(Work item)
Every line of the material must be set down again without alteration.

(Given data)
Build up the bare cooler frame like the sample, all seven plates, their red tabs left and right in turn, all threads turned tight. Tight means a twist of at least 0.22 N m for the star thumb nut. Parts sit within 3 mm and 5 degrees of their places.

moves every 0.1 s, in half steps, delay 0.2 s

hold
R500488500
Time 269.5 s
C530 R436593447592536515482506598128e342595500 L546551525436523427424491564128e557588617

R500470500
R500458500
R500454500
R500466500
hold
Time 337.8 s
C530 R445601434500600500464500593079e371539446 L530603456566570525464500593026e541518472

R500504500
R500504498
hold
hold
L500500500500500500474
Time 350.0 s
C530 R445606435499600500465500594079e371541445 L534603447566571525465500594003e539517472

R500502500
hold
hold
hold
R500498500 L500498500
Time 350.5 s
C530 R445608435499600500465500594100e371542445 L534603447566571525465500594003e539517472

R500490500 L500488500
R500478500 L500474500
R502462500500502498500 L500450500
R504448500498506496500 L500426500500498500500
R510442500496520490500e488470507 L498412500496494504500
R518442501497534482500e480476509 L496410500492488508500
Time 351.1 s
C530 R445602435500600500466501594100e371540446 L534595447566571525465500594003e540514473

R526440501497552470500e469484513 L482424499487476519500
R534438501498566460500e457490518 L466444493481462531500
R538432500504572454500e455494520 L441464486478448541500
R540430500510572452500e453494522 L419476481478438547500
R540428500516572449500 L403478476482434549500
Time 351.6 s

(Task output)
Build up the bare cooler frame like the sample, all seven plates, their red tabs left and right in turn, all threads turned tight. Tight means a twist of at least 0.22 N m for the star thumb nut. Parts sit within 3 mm and 5 degrees of their places.

moves every 0.1 s, in half steps, delay 0.2 s

hold
R500488500
Time 269.5 s
C530 R436593447592536515482506598128e342595500 L546551525436523427424491564128e557588617

R500470500
R500458500
R500454500
R500466500
hold
Time 337.8 s
C530 R445601434500600500464500593079e371539446 L530603456566570525464500593026e541518472

R500504500
R500504498
hold
hold
L500500500500500500474
Time 350.0 s
C530 R445606435499600500465500594079e371541445 L534603447566571525465500594003e539517472

R500502500
hold
hold
hold
R500498500 L500498500
Time 350.5 s
C530 R445608435499600500465500594100e371542445 L534603447566571525465500594003e539517472

R500490500 L500488500
R500478500 L500474500
R502462500500502498500 L500450500
R504448500498506496500 L500426500500498500500
R510442500496520490500e488470507 L498412500496494504500
R518442501497534482500e480476509 L496410500492488508500
Time 351.1 s
C530 R445602435500600500466501594100e371540446 L534595447566571525465500594003e540514473

R526440501497552470500e469484513 L482424499487476519500
R534438501498566460500e457490518 L466444493481462531500
R538432500504572454500e455494520 L441464486478448541500
R540430500510572452500e453494522 L419476481478438547500
R540428500516572449500 L403478476482434549500
Time 351.6 s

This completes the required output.